Las puertas me saludan
y los pechos altivos
miran la calva de un techo
inasible, haciendo esquiva
su mirada. Los vasos se beben
todos los vinos y el único
sabor que subsiste en mi boca
es el de cenicero...

Irremediablemente tendré
que alzar paredes entre
cada uno de estos rincones,
alzar gimientes bostezos,
para enredar todos los pasos
que me remueven las entrañas.

Todo el sueño se ríe en mi cara,
gastándole una broma al del patio
del fondo -¿Qué decís?-, pero el
sordo de la cuatro no entiende,
mientras, el payaso de la dieciséis
busca sus zapatos (que el pibe
de la cinco le robó)...
-¡¡¡Este palomar es un desquicio!!!
grita la doña corriendo las moscas
que duermen sobre las ideas muertas
en la mesada...

Creo que será mejor
treparme al limonero
y sentarme allí
a esperar que llegue el sueño
con el sol, antes que se sequen
las hojas de mi libreta.



Fotografía - Texto: Diego L. Monachelli

Monólogo.

Hemos perdido lo último que nos quedaba; y no hablo, como se podría creer, del regalo de los dioses. No, aún tengo mis reservas y no alcanza mi estrecha mente a pergeñar un camino que encuentre su destino claramente con respecto a él; mas sí adivino, sí tengo la certeza de que no ha sido tal obsequio venturoso.
Hemos perdido, y no por descuido, nuestro último hálito, hemos ofrecido nuestra última, y como tal la más patética, reverencia a la feroz jauría que desde siempre parió consigo sombras. A ésta entregamos nuestro sudor, nuestro rojo sudor de jóvenes siglos apenas, sin advertir en ese gesto que los muertos, rabiosas flores llevaban a nuestro entierro.
Otros hubiesen sido nuestros yerros ¡mas tan puros, tan honrosos! Otro hubiese sido nuestro destino y bien digo otro, ni más beato ni más funesto, de facto el que padecemos es el justo.

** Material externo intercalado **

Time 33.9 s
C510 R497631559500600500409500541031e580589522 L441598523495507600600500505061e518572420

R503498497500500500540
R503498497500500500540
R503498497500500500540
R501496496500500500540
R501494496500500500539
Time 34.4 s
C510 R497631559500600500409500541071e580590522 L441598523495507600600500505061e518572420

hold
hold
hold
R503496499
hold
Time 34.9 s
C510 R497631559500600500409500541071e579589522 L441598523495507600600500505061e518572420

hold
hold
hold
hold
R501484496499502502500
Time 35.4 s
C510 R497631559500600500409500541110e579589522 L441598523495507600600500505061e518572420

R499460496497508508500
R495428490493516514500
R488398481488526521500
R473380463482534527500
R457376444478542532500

Si hubiésemos bebido de los medicinales sonetos tan solo su brisa y no en cambio, como hicimos, asesinar sus versos en abismales olvidos o en oxidadas lenguas de loro; si hubiésemos cuidado, si hubiésemos escuchado aquella pequeña voz de insondables caminos, aquella en la cual la palabra patria era limpia. Ay! si hubiésemos hundido más el puñal en nuestro costado, qué tan distinto sería nuestro sino. Pero aquí nunca ha sido importante ser justos.
Recuerdo, más aun debo decir, vivo soñando a los desterrados de un pasado amor, también aquella rabia, que el ojo agudo supo ver, como tantas otras aguas, del juguete al que hoy se obliga, junto al hombre que alzó el gesto de su espíritu hacia la perfección, junto a la voz de la niebla, junto al vuelo del espantapájaros, a ese silencio conveniente para la garra hambrienta y feroz.
¿Han sido estos, y más de seguro, castigados como Casandra? ¿Hemos de ser tan necios que aun sabiendo ese castigo echamos al moderno gruñido nuestros sentidos? Hay quienes han hablado de nuestros días con descarnada certeza, sorteando lustros, décadas, siglos... padeciendo injurias, claustros, destierros, la muerte y, a pesar de ellos, lo han hecho. Ellos han sabido no traicionar su destino y yo me pregunto:
¿Acaso sabremos salvar su sangre en nuestra sangre?
Lo he dicho y lo repito, hemos perdido lo último que nos quedaba. Hemos perdido nuestro breve pasado, hemos perdido a nuestros buenos muertos, e incluso a los otros. Hemos perdido, y con ella al fin todo, la tierra que dio cobijo a nuestra carne umbrosa y temo que una vida sin pasado, por más enhiesta que se halle, jamás poseerá futuro... sólo podrá padecerlo.
--Bravo, bravo, bravisimo!!
--Excessif, repaussant...
--Pourquoi?
--Che, ¿qué dijo?
--¿Qué dijo quien?
--Widersinning, widersinning!!
--Sí, absurdo y más por...
--Siempre me gustó el aroma del jazmín.
--Treacherously offensive!!
--Esto es un bardo, loco!!
--Sí, puede ser, pero tiene cierta cadencia pretenciosa que afecta el ritmo de tal forma...
--¡Callaos multitud, que una mollera no es lugar sitio para tanto bullicio!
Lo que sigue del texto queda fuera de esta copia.